El cierre, siguiendo la tradición de los residentes correntinos fue a puro chamamé. El grupo Integración arrancó con “oh, che gente cuera”, y el reducido espacio libre del Salón Auditorio de la Cámara se transformó en pista, que ni falta hacía alguna polvareda... en algún momento esta cronista entrevió muchas personas en el escenario, y en algún otro momento escuchó a una septuagenaria emponchada agarrando el micrófono para lanzar un profundo sapukay de fiesta. Las parejas continuaban en el chamamé interminable. La bailanta no paraba.

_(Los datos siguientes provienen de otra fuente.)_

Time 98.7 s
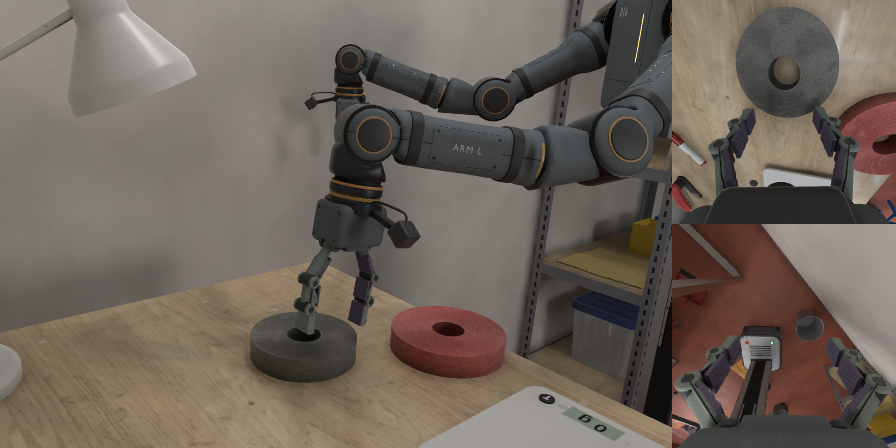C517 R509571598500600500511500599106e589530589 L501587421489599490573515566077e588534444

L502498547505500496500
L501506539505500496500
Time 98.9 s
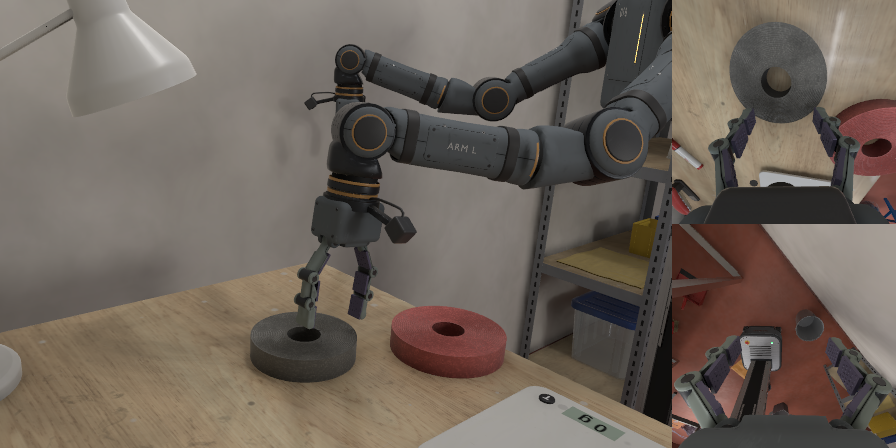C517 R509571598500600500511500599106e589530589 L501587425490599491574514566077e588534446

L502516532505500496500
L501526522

Y en Buenos Aires, que resulta ser un reservorio de la danza enlazada más popular pero bailada al modo de antes, los retorceres de hombres y mujeres acompasados parecían el desperezo de una mujer despertando, una Rosa Guarú tal vez. Al menos es lo que creían ver, emocionados, los ojos celeste lavado del más viejo de los Alvear.-

Buenos Aires, julio 2008.-

(*)Texto escrito para La Chicharra Viajera

2 comentarios:

Nancy B. dijo...

Roxana: Muy buena reseña. Mejor aún el informe acerca del debate y excelente el relato de los "sentires" del correntinaje en un evento de esta naturaleza.
Desde la Bella, un saludo cordial.

Anónimo dijo...

Gracias Silva. Vos hubieras participado enfáticamente del debate, sin dudas... porque no presentan el libro en la Bella?